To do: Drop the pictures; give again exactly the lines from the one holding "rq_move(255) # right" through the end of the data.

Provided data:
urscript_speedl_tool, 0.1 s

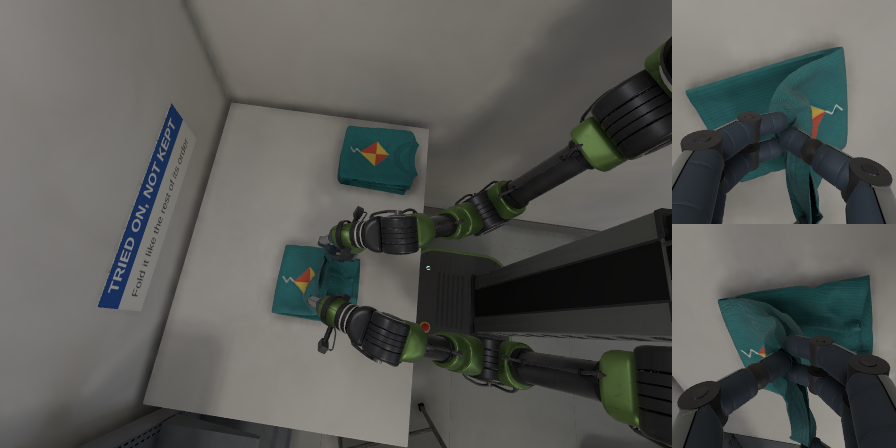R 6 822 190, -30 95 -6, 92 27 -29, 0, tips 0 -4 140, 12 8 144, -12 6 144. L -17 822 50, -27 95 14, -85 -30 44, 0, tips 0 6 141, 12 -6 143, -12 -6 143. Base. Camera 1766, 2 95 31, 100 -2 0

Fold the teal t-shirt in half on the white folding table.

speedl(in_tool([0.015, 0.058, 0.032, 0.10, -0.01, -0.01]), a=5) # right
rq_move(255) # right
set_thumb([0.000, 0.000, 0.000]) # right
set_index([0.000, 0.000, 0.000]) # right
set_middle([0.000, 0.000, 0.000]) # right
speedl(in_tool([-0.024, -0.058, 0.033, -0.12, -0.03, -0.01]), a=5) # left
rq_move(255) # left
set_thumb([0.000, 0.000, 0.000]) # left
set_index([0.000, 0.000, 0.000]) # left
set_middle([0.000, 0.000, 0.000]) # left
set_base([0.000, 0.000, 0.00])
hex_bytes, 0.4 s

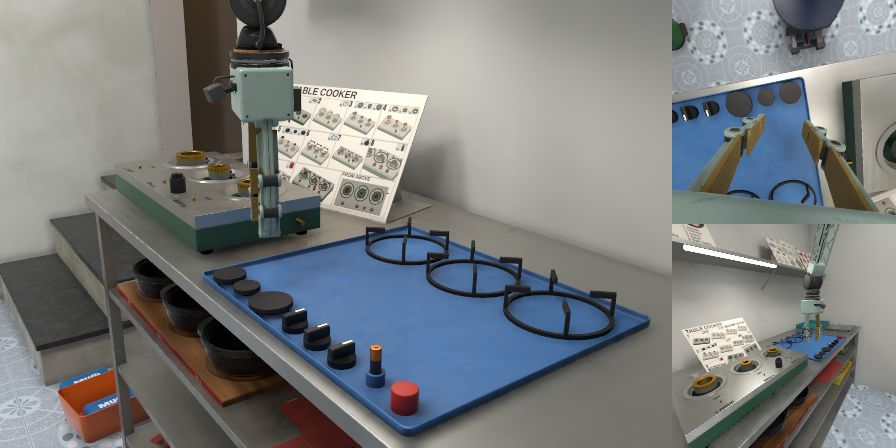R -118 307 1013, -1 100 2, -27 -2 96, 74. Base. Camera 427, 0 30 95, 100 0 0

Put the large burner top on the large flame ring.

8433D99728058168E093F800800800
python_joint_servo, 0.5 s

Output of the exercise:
rq_move(255) # right
set_thumb([0.000, 0.000, 0.000]) # right
set_index([0.000, 0.000, 0.000]) # right
set_middle([0.000, 0.000, 0.000]) # right
speedl(in_tool([-0.024, -0.058, 0.033, -0.12, -0.03, -0.01]), a=5) # left
rq_move(255) # left
set_thumb([0.000, 0.000, 0.000]) # left
set_index([0.000, 0.000, 0.000]) # left
set_middle([0.000, 0.000, 0.000]) # left
set_base([0.000, 0.000, 0.00])
hex_bytes, 0.4 s

R -118 307 1013, -1 100 2, -27 -2 96, 74. Base. Camera 427, 0 30 95, 100 0 0

Put the large burner top on the large flame ring.

8433D99728058168E093F800800800
python_joint_servo, 0.5 s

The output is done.